[FOM] Talk on Formal Verification

W.Taylor at math.canterbury.ac.nz W.Taylor at math.canterbury.ac.nz
Sat Feb 6 01:30:48 EST 2016


Quoting "Timothy Y. Chow" <tchow at alum.mit.edu>:

> If Gowers has written anything else on this topic,

An interesting related bagatelle here is that, just as people are
astonished (as Gowers noted) by first seeing analysis used to prove
number-theoretic problems, it also goes the other way.

A simple little example of this is the anonymous theorem, (that Just-So-ly
*could* have been the first of its type), that log_2(3) is irrational.
It is startlingly cute to note that this "analytic" result boils down
to noting that 2^m = 3^n is impossible in the naturals, a basic number
theoretic result.

The trouble with all these cases is that it is very hard to re-cast
one's mind back to before one saw some "human-only" result, to try
to imagine whether a machine could do it.  In particular, Tim has
put his finger on a sore point:

> As a side comment, I think that if someone wanted to make a serious
> effort to get computers to come closer to doing research mathematics,
> a good first step might be to try to train a computer to solve
> International Mathematical Olympiad problems.  I'm guessing that
> within 50 years, computers will solve IMO problems better than most
> contestants.  I also predict that this will happen *not* by getting
> computers to be creative and insightful, but by convincing ourselves
> that solving IMO problems doesn't really require much creativity and
> insight.  (In fact I think there's a good chance that if computers
> eventually become better than humans at doing mathematical research,
> a byproduct will be that we'll become convinced that mathematical
> research doesn't require creativity or insight.)

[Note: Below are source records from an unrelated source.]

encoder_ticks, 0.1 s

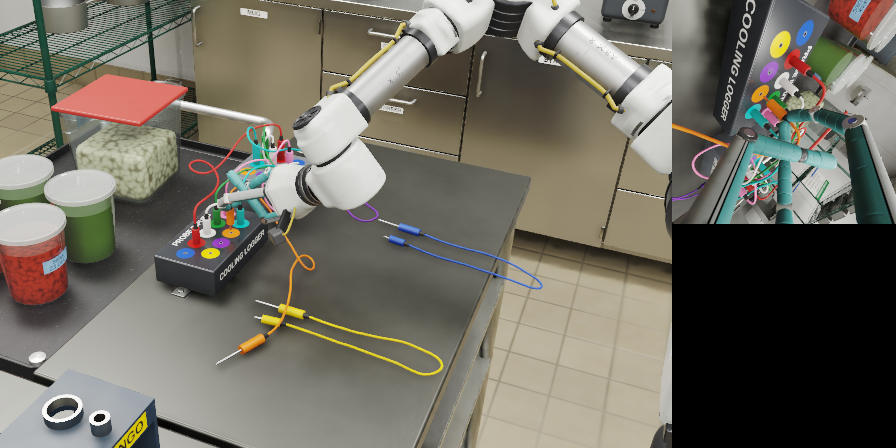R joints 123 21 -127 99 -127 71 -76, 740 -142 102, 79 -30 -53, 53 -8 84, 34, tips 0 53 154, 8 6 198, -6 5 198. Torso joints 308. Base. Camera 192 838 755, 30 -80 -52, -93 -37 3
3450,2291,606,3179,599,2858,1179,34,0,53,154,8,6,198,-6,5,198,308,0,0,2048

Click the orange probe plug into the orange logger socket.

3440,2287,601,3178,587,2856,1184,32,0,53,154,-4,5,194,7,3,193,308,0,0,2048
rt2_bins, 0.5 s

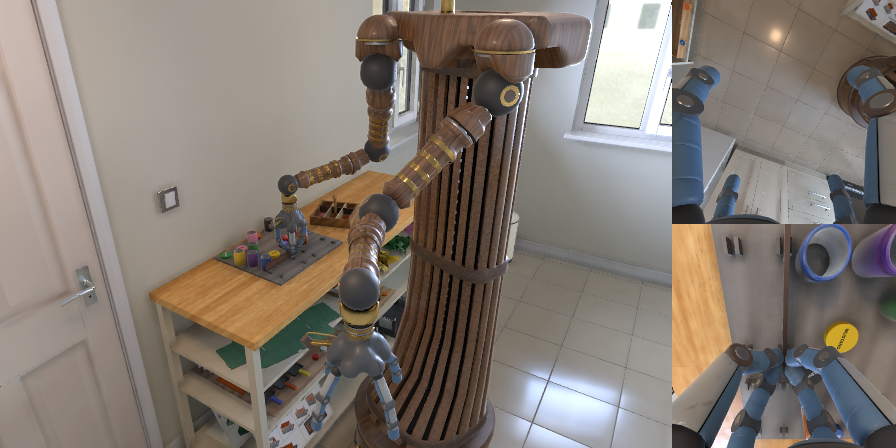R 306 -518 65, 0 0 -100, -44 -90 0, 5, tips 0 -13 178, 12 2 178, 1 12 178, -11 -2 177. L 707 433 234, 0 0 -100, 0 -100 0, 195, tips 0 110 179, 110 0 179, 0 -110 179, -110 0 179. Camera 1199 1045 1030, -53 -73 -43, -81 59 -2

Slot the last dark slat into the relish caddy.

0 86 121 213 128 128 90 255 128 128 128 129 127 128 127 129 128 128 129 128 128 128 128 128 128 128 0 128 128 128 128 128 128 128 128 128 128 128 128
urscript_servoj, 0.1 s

I agree with his 50 year comment, and also especially with the last point,
that in effect we always think machines "haven't really done it", by
shifting the goalposts.  This has been seen with computers playing
world champ Chess, now very close to that with Go, and allegedly with
the "Jeopardy" game.

Tim is right to observe that we will undoubtedly shift the goalposts on
math creativity as well; we just cannot believe that any non-biological
machine will ever really "think like we do"!